L16 Pentose Phosphate Pathway

what is the pentose phosphate pathway

part of glucose metabolism and a potential fate of glucose (through G-6-P) - this pathway produces NADPH and pentose phosphate

why is NADPH production important in PPP

it’s needed for fatty acid synthesis, important in redox biology, and levels of NADP+ control the rate of PPP

why is pentose (ribose-5-phosphate) production important for PPP

the production of ribose is needed for nucleotide synthesis

what intermediates does PPP and glycolytic pathway share

glyceraldehyde-3-phosphate and fructose-6-phosphate - intermediate are how PPP interacts with other metabolic pathways

what is transketolase

reversible reaction that links PPP with glycolysis - enzyme that moves 2 carbon fragments from one molecule to another - transfer 2 carbon molecules from a ketone to an aldose and requires TPP as a cofactor/vitamin B1 which means it can diagnose thiamine deficiencies

what is transaldolase

reversible reaction that moves 3 carbon fragments - an enzyme that catalyzes the transfer of a 3-carbon group (dihydroxyacetone) - does not use a cofactor like TPP but instead forms a temporary covalent bond (Schiff base) with its own lysine residue to hold the carbons

what does the oxidative phase require

glucose-6-phosphate dehydrogenase which is allosterically regulated

what are the two major phases of the PPP

oxidative phase where NADPH and ribose-5-phosphate are produced, and non-oxidative phase where ribulose-5-phosphate is converted to various carbon intermediates

what happens in the oxidative phase

three steps where G6P is converted into ribulose-5-phosphate through 3 main irreversible steps - this phase is primarily to generate NADPH

what is the rate limiting step of PPP and how is it regulated

the first reaction, catalyzed by Glucose-6-phosphate dehydrogenase (G6PD) - Glucose-6-phosphate dehydrogenase (G6PD). This step converts glucose-6-phosphate (G6P) into 6-phosphogluconolactone, generating NADPH, and is regulated primarily by the concentration of its substrate, NADP⁺, and the feedback inhibition of its product, NADPH

why is the production of NADPH important

used for nucleotide synthesis, fatty acid and cholesterol synthesis, and ROS neutralization

what are the similarities between NADH and NADPH

NADP⁺ and NAD⁺ are both oxidizing agents that accept electrons, but NADH feeds hydrogens/electrons to respiratory chain (oxidative phosphorylation/generates ATP)

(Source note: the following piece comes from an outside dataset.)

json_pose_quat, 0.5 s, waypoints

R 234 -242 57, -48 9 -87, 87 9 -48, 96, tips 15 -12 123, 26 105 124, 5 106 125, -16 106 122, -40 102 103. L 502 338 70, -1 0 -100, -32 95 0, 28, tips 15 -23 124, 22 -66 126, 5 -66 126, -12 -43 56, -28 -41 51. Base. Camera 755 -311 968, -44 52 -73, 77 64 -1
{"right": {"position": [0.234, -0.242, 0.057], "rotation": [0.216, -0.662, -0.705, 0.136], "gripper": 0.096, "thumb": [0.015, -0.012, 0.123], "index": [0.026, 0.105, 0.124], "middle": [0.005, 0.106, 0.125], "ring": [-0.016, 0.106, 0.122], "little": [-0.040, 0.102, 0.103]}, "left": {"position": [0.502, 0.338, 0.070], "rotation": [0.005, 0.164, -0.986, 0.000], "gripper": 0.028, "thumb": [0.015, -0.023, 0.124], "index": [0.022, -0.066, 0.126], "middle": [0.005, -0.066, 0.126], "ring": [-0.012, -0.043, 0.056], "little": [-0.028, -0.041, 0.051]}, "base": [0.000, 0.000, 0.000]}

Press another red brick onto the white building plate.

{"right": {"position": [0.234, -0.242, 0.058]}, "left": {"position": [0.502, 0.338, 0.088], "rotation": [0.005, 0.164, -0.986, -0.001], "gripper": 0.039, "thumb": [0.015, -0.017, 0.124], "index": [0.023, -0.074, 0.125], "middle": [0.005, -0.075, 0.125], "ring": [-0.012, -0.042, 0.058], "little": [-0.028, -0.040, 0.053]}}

what is the reducing agent in ribonucleotide reductase reaction for nucleotide synthesis

NADPH - it reduces ribose to deoxyribose which is important for rapidly dividing cells because it directly powers synthesis of dNTPs which are required for DNA replication and repair

why is ribose-5-phosphate generated

PPP interacts with other metabolic pathways and ribose-5-phosphate is the primary product as well as an intermediate that feeds back into PPP to generate more NADPH, feeds back into glycolysis to generate ATP, and is a starting product for nucleotide synthesis (outcome and pathway determined by metabolic need)

what do transketolase and transaldolase perform

non-oxidative phase - molecular rearrangements to produce F6P and G3P, and generate a variety of backbones

how is PPP regulated

the rate-limiting step, glucose-6-phosphate dehydrogenase, which is inhibited by high levels of NADPH - Ribose-5-phosphate levels DO NOT control PPP

where is NADPH usage high

in rapidly dividing cells that need lots of NADPH and nucleotides to make DNA, and all cells that need to defend their molecules against oxidative damage from oxidative stress (reduction of glutathione)

what are the main functions of NADPH

fatty acid, cholesterol synthesis and nucleotide synthesis, however, the biggest function of NADPH is in redox biology as the ultimate source of reducing equivalents keeping our biomolecules reduced in order to inactivate ROS via an antioxidant enzyme cycle that requires NADPH (ultimate reducing agent)

what are ROS/free radicals

extremely reactive molecules with unpaired electrons that come in and oxidize paired electrons and steal them which then makes those healthy molecules in the cell unstable - oxidative stress promotes DNA mutations, protein aggregation, and lipid membrane changes

where do ROS come from

external sources (radiation/UV rays, pollution), non-mitochondrial sources (enzymatic production of ROS like NADPH oxidase), and mitochondrial sources (ETC from electron leak from complex I and III, and O₂ can pick up an electron while forming the superoxide anion O^-₂)

what are the types of ROS

superoxide, hydrogen peroxide and the hydroxy radical

what do ROS do to cells

acts on protein, lipids, and DNA to drive oxidative damage like DNA mutations, loss of membrane structure, and protein aggregation - steals an electron from these molecules which creates a new radical/unstable species - however, ROS is a required component of the acute immune response (needs to be controlled in small amounts)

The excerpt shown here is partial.